JBL L82 Classic MKII Standmount Loudspeaker Review

Posted on 3rd August, 2024
JBL L82 Classic MKII Standmount Loudspeaker Review

David Price rocks out with this retro-styled big banger of the mid-market speaker scene...

JBL 

L82 MkII Standmount Loudspeakers

AUD $4,499 RRP

Classic loudspeakers like JBL's L100 break every rule in the modern hi-fi design book. Launched in 1970, this big, wide-baffle monster sported a chunky, large-diameter bass driver, which was generously spaced out from the mid and treble units. But since the nineteen eighties, the hi-fi world has been moving speedily away from this sort of design – it's just not the done thing any more. Today's speaker market is awash with tall, small footprint, narrow-baffle speakers with multiple, long-throw, small-diameter drive units. These, we have been constantly told, image better and are a more space-efficient way of getting a high quality full range sound.

Trouble is, some people haven't quite got the memo. JBL is one such example – not least because it did so much to popularise this 'old school' standard in the first place. The company does, of course, sell modern-type loudspeakers alongside its Classic range, but it obviously feels there's still a real demand for retro designs. Several other brands have also clung to their classics, such as fellow US brand Klipsch and Spendor in the UK. And now the Wharfedale brand's best-selling designs are its retro Dentons and Lintons. Hi-fi buyers, it seems, aren't as keen on those abandoning big baffle behemoths as many manufacturers were!

UP CLOSE

Like its MkI predecessor, the L82 Classic MkII is ostensibly a down-sized L100, which follows the same basic design philosophy and, of course, the nineteen seventies styling cues. So here we have a biggish box measuring 472x281x315mm [HxWxD] and weighing 12.8kg. By seventies standmounter standards, it is a compact product, but to modern eyes, it looks quite big. JBL has really maxed out on the kitsch look, because it comes with a genuine walnut satin wood veneer cabinet and the iconic 'Quadrex' foam grilles. Speaking as someone who was around in the seventies, and reading hi-fi magazines, these were the absolute epitome of cool. Many speakers used these sculpted foam pieces, from the Marantz 3G to the Jim Rogers JR149, but JBLs were the best and even came in gaudy colours. With this new speaker, you can choose between black, blue or StereoNET orange – well, JBL's burnt orange, really, but it's pretty close!

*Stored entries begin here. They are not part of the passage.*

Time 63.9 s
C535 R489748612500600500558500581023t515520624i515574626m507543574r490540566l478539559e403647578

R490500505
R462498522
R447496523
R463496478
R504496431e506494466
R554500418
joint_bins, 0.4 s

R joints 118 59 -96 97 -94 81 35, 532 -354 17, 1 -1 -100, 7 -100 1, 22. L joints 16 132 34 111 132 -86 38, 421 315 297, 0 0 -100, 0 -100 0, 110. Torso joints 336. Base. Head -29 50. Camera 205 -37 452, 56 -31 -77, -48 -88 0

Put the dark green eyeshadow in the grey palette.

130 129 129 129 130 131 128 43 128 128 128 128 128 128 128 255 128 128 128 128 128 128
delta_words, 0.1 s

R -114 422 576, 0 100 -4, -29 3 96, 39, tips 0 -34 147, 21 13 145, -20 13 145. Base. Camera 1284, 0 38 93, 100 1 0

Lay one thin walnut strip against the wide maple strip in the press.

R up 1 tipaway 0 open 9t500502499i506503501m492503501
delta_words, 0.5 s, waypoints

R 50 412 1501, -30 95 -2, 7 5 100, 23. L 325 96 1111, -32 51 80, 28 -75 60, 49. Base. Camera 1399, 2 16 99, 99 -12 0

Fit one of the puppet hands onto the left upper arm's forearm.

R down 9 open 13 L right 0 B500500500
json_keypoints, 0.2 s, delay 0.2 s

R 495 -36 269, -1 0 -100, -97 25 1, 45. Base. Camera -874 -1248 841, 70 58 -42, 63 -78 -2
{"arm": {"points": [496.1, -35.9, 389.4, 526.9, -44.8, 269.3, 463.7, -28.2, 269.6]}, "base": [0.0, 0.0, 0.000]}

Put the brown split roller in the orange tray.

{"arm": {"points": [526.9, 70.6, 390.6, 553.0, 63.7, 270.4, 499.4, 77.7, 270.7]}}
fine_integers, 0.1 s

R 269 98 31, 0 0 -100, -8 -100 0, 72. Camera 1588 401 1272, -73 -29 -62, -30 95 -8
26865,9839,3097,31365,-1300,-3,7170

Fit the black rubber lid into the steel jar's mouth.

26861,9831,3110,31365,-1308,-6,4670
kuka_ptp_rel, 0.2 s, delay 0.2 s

The L82 Classic MkII is more than just a pretty face because its form follows its function. One of the defining aspects of early JBL monitors, and something that's been retained even in the company's modern ranges, is efficiency. Back in the seventies, this was needed because most amplifiers were low powered. In 1970, if you had a 25W RMS per channel solid state integrated, you were riding high – many on sale were under 10W! As a result, speakers needed to be able to go louder for a given power output than they do now, when budget amps routinely have 70 or 80W per channel and no one raises an eyebrow. So, the new L82 MkII delivers a quoted 88dB (2.83V/1m).

This isn't an exceptional figure, but it's still good. Many rivals, with narrow baffles and twin small diameter mid/bass drivers, weigh in at closer to 86dB – which, in practice, if not on paper, means considerably less loud for a given amount of amplifier power. This, alongside its claimed nominal 8 ohm impedance rating, means that this JBL should produce highish volume levels even with low powered Class A solid-state amplifiers (i.e. Musical Fidelity's latest A1) and push-pull valve amplifiers (i.e. PrimaLuna's EVO200). You don't have to use these speakers with low-powered amps, but the point is that you can – when other less sensitive speakers will barely make a squeak. This, I think, partly explains why retro designs like this are making a comeback because they actually deliver more choice to customers – it's not just the disco-tastic orange foam grilles.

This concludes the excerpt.